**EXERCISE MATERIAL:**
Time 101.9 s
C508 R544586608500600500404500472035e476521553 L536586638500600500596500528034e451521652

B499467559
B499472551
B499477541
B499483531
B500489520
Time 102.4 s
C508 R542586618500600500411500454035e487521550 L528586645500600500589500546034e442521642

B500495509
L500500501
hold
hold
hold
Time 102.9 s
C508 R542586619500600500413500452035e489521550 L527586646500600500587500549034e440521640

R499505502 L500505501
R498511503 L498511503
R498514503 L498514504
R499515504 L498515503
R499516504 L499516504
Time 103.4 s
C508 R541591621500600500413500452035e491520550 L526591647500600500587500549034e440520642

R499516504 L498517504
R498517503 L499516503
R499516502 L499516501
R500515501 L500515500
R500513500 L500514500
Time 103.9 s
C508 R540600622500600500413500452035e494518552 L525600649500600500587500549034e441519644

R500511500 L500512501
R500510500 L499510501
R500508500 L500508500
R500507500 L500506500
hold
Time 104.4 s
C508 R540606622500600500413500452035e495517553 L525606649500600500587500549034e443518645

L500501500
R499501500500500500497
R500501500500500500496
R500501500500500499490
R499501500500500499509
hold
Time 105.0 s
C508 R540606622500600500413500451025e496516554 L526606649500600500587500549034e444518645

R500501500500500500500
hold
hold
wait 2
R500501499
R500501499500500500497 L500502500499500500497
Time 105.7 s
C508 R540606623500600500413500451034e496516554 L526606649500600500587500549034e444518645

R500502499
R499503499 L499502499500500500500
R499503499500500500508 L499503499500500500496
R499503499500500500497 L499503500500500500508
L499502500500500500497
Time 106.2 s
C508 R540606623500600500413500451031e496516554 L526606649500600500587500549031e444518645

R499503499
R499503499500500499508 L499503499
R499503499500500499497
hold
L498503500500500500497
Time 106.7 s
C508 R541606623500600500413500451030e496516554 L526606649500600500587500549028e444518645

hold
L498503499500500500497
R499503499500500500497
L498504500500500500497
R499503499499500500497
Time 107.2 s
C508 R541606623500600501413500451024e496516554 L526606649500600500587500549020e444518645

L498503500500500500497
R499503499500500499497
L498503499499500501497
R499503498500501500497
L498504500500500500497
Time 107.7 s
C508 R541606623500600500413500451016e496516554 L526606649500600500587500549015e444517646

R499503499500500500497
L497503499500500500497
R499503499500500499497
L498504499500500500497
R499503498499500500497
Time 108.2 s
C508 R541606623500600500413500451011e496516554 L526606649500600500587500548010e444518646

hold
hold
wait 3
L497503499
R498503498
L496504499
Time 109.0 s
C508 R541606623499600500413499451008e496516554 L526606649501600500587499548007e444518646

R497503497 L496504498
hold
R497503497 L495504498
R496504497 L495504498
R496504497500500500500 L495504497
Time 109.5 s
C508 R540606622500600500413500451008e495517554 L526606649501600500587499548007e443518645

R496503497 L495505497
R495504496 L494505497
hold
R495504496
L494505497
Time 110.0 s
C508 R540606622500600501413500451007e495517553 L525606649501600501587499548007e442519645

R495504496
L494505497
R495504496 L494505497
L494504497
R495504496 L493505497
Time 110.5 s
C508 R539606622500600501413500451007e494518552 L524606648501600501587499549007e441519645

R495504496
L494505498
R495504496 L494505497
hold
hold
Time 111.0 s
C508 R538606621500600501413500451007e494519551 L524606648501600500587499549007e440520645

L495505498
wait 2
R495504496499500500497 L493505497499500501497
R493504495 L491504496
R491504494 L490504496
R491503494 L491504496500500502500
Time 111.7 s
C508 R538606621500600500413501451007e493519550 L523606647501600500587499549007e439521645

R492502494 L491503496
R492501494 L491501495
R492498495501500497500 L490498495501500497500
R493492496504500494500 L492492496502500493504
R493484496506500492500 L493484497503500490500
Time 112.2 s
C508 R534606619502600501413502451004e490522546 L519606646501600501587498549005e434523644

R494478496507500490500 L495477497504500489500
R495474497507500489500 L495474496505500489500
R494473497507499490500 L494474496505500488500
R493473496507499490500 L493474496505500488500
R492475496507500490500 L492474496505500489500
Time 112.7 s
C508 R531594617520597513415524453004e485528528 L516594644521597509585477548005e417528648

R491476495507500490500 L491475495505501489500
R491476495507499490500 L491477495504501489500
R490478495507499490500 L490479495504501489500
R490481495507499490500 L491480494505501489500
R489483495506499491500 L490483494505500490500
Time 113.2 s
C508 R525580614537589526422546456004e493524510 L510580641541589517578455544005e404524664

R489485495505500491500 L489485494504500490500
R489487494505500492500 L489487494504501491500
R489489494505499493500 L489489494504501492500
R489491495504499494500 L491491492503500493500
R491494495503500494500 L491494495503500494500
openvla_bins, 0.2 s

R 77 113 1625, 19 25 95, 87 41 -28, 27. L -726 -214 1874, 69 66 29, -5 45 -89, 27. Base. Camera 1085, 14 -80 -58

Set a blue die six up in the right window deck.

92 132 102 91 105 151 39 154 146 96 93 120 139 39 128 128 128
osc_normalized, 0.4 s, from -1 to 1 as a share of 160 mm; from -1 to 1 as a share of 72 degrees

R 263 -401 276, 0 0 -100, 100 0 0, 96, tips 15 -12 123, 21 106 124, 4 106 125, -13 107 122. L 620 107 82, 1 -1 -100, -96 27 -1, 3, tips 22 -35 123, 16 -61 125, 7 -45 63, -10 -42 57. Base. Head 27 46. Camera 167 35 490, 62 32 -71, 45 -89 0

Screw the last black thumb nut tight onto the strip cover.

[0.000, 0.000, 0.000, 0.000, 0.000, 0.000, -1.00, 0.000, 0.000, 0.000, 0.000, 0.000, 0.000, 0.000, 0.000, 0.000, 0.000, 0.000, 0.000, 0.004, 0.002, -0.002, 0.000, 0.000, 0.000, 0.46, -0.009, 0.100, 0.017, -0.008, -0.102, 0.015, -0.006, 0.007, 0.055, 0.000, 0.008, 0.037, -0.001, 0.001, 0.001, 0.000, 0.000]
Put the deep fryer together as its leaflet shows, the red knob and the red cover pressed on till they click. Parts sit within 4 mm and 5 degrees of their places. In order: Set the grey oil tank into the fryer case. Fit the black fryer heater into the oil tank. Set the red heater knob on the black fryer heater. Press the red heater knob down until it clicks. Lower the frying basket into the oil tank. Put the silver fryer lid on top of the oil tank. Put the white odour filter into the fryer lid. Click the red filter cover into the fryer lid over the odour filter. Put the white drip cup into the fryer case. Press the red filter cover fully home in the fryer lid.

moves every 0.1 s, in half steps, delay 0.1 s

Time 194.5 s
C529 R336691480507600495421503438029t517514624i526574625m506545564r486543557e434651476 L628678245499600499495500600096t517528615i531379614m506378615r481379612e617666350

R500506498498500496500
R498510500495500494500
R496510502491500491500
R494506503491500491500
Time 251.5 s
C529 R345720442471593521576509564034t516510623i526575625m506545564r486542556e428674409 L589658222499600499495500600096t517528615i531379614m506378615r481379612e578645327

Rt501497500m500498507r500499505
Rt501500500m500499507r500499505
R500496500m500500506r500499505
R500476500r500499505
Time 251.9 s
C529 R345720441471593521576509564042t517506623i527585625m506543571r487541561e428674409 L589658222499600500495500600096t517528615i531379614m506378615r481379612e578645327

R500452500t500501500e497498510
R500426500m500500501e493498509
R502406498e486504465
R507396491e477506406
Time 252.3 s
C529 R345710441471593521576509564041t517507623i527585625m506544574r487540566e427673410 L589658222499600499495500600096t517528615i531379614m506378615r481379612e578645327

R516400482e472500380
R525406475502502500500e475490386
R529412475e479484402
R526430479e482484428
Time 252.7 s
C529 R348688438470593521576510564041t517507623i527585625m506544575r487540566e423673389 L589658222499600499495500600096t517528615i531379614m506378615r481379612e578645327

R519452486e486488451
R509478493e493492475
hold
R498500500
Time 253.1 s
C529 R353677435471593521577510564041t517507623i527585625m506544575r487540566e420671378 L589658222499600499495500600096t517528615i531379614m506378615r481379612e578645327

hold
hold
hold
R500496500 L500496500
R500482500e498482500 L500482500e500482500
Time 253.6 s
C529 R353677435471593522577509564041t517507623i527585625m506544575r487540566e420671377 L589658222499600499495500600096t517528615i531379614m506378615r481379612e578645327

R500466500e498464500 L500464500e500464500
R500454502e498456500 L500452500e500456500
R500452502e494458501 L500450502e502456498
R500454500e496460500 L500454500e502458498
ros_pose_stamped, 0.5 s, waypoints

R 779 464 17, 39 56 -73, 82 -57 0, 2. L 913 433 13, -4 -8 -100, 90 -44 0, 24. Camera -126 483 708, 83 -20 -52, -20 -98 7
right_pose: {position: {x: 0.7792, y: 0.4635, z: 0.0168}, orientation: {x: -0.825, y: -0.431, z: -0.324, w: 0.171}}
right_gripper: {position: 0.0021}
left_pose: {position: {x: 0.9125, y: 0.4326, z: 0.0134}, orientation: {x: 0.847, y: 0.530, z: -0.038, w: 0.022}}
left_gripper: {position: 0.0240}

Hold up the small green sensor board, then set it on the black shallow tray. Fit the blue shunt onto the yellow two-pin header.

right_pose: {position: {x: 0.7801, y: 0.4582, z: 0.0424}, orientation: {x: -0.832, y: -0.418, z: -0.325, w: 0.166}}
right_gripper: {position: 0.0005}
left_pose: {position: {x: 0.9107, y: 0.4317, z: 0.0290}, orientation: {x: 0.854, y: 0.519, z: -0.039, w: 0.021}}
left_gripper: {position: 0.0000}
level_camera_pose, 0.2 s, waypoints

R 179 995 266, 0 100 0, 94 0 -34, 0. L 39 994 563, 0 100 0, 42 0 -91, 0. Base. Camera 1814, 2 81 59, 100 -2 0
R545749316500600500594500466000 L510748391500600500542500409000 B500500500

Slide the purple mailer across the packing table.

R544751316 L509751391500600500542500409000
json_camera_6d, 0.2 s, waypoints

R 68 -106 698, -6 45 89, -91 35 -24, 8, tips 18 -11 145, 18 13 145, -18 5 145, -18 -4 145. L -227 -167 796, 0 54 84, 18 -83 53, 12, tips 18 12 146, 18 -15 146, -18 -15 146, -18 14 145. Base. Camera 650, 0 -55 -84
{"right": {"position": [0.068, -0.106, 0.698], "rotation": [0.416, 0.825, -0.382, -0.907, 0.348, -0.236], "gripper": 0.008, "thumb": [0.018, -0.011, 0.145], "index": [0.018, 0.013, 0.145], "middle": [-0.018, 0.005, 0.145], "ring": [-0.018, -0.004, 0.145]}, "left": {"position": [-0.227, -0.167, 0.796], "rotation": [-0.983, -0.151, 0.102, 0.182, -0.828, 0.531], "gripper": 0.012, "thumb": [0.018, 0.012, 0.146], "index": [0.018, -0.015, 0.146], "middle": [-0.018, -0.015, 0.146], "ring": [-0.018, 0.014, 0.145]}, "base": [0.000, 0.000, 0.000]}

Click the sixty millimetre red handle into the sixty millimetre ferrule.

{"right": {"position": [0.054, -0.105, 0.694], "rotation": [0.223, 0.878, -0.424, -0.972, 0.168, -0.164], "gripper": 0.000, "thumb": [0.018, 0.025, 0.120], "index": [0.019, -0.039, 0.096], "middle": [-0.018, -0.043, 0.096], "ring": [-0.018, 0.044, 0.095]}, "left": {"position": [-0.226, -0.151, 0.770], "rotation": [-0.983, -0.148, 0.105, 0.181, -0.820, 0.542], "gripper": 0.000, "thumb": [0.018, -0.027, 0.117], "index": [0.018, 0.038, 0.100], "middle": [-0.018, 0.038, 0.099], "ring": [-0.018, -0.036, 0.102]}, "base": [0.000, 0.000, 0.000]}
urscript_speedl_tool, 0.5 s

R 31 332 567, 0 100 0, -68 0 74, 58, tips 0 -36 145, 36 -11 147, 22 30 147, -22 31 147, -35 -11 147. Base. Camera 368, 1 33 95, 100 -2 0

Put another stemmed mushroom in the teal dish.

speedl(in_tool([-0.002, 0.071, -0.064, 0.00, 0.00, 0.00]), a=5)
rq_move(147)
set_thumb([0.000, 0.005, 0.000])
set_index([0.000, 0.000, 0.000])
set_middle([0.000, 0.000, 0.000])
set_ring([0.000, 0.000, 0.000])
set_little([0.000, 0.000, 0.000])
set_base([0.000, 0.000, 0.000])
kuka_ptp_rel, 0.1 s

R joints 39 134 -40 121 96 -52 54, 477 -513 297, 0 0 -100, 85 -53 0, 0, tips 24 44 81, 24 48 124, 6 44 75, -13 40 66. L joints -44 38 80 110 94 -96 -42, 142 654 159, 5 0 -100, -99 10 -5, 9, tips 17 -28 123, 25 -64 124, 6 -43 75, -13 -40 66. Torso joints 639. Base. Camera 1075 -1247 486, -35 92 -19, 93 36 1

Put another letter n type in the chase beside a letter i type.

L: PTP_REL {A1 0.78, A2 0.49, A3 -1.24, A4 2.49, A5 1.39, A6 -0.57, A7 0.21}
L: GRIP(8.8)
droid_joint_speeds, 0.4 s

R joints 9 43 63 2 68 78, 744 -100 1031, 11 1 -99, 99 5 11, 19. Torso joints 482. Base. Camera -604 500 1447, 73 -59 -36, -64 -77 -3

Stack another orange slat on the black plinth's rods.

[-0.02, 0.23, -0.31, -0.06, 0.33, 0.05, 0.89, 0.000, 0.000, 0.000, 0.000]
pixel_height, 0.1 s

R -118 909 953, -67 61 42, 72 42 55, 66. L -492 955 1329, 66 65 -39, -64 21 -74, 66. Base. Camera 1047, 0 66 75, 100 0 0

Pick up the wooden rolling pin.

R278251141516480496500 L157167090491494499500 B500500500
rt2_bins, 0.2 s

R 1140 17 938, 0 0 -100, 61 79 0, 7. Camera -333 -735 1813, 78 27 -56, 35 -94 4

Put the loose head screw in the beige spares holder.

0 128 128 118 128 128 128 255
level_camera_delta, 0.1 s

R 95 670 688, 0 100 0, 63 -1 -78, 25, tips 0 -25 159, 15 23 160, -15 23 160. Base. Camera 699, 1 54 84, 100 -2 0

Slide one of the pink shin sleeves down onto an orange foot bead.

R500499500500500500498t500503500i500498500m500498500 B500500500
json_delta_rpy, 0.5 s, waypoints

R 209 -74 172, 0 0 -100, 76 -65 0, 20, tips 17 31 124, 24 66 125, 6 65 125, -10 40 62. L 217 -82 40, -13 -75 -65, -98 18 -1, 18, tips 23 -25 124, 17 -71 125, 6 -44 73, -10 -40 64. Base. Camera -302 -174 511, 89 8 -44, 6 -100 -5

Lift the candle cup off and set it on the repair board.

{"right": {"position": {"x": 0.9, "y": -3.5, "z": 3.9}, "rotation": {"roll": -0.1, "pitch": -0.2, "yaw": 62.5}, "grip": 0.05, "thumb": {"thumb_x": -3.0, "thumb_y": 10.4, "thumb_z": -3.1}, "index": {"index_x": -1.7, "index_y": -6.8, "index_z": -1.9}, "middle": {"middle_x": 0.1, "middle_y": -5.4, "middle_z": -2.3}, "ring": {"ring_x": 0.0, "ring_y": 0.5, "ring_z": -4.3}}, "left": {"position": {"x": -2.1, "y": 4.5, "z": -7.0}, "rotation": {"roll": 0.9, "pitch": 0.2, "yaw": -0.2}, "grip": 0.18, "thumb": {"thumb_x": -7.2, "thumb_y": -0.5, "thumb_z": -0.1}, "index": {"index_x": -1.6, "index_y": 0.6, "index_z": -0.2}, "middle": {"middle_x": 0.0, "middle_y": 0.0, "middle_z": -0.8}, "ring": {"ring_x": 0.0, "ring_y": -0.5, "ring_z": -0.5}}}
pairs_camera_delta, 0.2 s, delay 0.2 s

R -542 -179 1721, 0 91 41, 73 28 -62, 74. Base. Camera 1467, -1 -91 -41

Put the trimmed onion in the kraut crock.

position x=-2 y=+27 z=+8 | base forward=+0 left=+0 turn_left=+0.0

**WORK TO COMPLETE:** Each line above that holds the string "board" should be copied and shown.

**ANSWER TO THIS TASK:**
Hold up the small green sensor board, then set it on the black shallow tray. Fit the blue shunt onto the yellow two-pin header.
Lift the candle cup off and set it on the repair board.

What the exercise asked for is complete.